Patterns can include literals, variables (which bind parts of the matched value), destructuring for records/tuples/arrays, and type checks.

7.3. Loops

NewLang supports several loop constructs. break can be used to exit a loop prematurely, and continue to skip to the next iteration.

Range-based for loop: Iterates over a range or an iterable collection.

mut var sum = 0;
for i in 0..10 { sum += i; } // Iterates i from 0 up to (but not including) 10
print(sum); // 45

mut var sum_by_step = 0;
for i in 0..10 by 2 { sum_by_step += i; }; // 0, 2, 4, 6, 8
print(sum_by_step); // 20

var items = ["a", "b", "c"];
for item in items { print(item); }

while loop: Executes as long as a condition is True.

mut var k = 0;
while k < 5 {
    print(k);
    k = k + 1;
    if k == 3 { break; }; // Exit loop
};

There are do while loops, which are like while loops but with the condition at the end.

mut var k = 0;
do {
    print(k);
    k = k + 1;
} while k < 5;

List Comprehensions (Array Comprehensions): A for block can be used as an expression to create an array. An optional if condition can filter elements.

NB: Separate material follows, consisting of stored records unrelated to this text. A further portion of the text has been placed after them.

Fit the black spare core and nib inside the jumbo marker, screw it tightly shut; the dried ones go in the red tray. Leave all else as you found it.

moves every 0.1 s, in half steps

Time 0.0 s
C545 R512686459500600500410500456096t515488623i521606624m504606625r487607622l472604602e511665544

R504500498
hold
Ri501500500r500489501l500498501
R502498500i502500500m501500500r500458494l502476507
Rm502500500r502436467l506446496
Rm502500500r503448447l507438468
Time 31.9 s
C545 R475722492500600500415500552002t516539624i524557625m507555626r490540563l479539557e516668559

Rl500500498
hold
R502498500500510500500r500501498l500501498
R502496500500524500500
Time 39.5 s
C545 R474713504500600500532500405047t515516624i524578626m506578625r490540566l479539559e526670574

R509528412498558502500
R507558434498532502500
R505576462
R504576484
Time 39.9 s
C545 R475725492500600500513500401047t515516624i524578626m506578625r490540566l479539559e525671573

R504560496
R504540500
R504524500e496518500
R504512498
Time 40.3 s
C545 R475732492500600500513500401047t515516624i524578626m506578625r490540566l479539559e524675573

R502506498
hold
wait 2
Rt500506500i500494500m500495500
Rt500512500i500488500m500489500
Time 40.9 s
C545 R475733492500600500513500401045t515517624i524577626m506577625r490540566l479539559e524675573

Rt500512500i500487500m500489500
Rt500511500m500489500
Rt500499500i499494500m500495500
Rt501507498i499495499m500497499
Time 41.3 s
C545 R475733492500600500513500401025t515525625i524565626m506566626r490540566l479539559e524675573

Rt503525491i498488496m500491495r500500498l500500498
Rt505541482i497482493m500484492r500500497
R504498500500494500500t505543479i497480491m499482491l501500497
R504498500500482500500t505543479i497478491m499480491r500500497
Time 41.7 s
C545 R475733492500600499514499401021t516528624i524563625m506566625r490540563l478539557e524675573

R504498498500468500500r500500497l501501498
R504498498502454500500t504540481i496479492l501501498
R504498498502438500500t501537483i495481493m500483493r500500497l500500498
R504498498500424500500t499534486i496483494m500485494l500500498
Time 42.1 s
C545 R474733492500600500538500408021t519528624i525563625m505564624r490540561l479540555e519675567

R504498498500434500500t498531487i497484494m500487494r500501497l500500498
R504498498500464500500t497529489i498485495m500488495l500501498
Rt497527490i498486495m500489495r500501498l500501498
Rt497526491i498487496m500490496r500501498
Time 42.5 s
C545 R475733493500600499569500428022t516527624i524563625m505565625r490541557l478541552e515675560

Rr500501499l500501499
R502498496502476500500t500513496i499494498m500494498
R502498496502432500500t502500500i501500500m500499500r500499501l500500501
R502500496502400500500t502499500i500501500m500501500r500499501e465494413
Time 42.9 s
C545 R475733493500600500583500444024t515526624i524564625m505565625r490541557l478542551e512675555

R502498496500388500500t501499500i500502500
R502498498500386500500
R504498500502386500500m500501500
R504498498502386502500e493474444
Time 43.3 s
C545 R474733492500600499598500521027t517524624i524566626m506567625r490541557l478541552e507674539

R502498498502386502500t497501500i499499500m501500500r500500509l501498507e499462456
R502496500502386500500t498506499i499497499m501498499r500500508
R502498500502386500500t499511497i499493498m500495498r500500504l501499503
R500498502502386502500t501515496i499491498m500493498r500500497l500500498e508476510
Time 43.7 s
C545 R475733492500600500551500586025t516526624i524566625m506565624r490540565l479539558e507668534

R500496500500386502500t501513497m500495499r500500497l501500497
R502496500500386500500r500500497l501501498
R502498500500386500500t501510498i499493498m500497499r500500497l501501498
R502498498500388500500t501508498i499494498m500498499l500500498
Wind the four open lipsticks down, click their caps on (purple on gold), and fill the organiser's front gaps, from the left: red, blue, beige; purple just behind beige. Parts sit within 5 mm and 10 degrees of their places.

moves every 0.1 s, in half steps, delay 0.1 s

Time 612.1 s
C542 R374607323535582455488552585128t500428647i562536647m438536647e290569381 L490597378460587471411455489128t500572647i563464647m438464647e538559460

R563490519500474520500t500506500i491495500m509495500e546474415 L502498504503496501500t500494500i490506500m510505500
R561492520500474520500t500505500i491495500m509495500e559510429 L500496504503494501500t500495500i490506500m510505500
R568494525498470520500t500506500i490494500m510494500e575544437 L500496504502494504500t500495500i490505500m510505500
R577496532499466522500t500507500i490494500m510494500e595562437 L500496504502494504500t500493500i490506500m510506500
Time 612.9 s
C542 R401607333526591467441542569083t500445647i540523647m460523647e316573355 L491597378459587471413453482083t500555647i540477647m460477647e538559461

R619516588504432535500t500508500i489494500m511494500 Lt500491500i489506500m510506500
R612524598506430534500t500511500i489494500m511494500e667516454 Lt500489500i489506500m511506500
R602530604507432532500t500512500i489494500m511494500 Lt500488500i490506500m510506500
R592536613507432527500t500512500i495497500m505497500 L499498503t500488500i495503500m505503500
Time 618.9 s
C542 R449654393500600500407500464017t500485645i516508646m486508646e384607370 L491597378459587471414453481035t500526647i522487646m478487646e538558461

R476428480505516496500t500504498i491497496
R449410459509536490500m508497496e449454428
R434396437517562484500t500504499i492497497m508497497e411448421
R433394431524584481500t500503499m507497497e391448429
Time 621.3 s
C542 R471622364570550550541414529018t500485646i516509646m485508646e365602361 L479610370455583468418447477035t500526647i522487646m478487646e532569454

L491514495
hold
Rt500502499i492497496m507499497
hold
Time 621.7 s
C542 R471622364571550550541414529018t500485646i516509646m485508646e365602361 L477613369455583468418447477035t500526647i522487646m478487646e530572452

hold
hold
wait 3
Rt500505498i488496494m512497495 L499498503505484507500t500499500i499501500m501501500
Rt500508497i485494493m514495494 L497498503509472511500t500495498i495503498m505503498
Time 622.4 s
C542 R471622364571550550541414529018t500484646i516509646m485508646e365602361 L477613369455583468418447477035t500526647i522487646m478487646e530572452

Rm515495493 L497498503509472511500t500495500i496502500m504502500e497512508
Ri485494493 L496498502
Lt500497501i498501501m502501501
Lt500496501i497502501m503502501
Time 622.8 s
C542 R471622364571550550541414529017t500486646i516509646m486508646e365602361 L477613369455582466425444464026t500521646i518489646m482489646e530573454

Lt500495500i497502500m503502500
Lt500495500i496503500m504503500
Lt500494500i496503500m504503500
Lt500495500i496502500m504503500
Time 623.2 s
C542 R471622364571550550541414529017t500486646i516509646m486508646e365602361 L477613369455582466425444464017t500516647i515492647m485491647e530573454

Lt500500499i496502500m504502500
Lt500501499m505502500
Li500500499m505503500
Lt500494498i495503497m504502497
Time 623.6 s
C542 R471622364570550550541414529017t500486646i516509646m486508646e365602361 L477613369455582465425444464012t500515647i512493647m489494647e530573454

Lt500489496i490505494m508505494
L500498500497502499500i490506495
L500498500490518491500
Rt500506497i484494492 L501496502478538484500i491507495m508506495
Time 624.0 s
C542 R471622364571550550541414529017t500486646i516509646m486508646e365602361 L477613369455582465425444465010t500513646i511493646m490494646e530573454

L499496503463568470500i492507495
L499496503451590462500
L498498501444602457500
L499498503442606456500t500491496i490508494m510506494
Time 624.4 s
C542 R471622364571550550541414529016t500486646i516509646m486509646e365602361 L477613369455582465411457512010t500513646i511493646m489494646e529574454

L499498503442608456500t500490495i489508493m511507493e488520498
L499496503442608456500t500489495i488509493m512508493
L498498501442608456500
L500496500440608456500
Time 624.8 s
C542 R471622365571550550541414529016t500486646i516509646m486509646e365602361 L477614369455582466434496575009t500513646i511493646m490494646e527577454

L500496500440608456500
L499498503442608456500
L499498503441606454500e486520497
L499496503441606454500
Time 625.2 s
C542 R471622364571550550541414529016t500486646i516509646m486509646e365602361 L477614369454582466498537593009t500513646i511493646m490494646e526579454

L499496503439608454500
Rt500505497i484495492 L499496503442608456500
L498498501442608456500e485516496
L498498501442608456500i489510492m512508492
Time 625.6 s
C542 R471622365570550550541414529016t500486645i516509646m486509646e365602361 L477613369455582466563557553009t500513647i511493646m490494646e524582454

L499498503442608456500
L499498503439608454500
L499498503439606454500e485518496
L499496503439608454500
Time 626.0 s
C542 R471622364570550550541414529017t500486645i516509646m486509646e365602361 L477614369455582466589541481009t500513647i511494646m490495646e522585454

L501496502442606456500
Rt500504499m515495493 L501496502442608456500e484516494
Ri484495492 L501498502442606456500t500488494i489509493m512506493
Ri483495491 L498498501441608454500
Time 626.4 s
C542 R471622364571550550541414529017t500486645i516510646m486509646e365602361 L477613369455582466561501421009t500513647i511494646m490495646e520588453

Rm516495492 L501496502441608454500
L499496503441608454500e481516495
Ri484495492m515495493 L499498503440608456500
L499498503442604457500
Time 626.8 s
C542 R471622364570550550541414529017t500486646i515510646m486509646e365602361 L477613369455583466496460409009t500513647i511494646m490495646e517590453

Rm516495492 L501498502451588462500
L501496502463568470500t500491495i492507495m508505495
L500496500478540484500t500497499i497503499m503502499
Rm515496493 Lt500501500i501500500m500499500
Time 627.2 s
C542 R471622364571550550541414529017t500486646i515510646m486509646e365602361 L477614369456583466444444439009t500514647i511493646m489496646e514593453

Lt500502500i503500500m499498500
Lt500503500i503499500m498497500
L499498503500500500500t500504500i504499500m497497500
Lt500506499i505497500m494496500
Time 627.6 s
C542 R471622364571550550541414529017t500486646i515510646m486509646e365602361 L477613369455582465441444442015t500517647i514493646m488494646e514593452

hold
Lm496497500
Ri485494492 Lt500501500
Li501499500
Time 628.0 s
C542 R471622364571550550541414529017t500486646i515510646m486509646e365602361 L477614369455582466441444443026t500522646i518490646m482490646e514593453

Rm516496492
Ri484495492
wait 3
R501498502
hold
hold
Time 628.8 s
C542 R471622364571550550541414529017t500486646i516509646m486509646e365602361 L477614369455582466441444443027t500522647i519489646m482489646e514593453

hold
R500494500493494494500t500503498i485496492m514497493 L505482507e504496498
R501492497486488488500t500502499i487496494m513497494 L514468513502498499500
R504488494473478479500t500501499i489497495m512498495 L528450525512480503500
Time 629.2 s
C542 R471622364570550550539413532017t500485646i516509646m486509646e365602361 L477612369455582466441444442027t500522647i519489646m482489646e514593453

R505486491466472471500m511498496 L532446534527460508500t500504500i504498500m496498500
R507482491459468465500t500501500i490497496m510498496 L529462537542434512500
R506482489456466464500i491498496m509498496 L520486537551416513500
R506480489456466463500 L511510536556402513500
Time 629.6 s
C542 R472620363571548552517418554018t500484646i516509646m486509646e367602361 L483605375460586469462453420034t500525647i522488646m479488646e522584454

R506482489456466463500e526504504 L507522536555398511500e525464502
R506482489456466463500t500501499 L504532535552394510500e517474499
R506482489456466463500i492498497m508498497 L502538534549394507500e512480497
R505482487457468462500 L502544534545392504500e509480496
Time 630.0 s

var squares = for i in 0..5 { i * i }; // [0, 1, 4, 9, 16]

var even_numbers = for i in 0..10 if i % 2 == 0 { i }; // [0, 2, 4, 6, 8]

var processed = for item in ["a", "bb", "ccc"] if item::length() < 3 {
    item::to_upper_case() + "!"
}; // ["A!", "BB!"]

This also applies to while loops.

var squares = while i < 5 { i * i }; // [0, 1, 4, 9, 16]

You can use continue and break in for and while in list comprehensions.

var squares = for i in 0..5 {
    if i == 3 { continue; };
    i * i
}; // [0, 1, 4, 9, 16]

You can call continue with a value.

var squares = for i in 0..5 {
    if i == 3 { continue 69; };
    i * i
}; // [0, 1, 4, 69, 16]

Or break with a value.

var squares = for i in 0..5 {
    if i == 3 { break 69; };
    i * i
}; // [0, 1, 4, 69]

8. Operators

NewLang supports standard arithmetic, logical, comparison, and bitwise operators with common precedence rules.

8.1. Destructuring and Spread (`...`)

Destructuring assignment works on tuples, arrays, and records. The spread operator (...) can be used in expressions to copy fields from one record to another or elements from one array/tuple to another. It can also capture remaining elements/fields during destructuring.

Destructuring Assignment:

var point: [I32, I32] = [10, 20];
var [x, y] = point; // x is 10, y is 20

var profile = [ name: "Eve", age: 28, city: "Codeville" ];
var [ name, age, ...other_fields ] = profile;
// name is "Eve", age is 28
// other_fields is [ city: "Codeville" ] (a new record)

var numbers = [1, 2, 3, 4, 5];
var [first, second, ...rest_array] = numbers;
// first is 1, second is 2, rest_array is [3, 4, 5]

Spread in Expressions:

var defaults = [ x: 0, y: 0, color: "red" ];
var custom_point = [ ...defaults, y: 10, z: 100 ];
// custom_point is [ x: 0, y: 10, color: "red", z: 100 ]
// Fields from `custom_point` (y, z) override those from `defaults` (y).

var arr1 = [1, 2];
var arr2 = [3, 4];
var combined_arr = [...arr1, ...arr2, 5]; // [1, 2, 3, 4, 5]

Destructing with aliases:

var [name as person_name, age] = person;
// person_name is "Alice", age is 30

9. Error Handling

NewLang promotes robust error handling primarily through the Result<T, E> and Option<T> types.

9.1. `Result<T, E>` Type

Used for operations that can fail. It is an enum with two variants:

Ok<T>: Represents success and contains a value of type T.
Err<E>: Represents failure and contains an error value of type E.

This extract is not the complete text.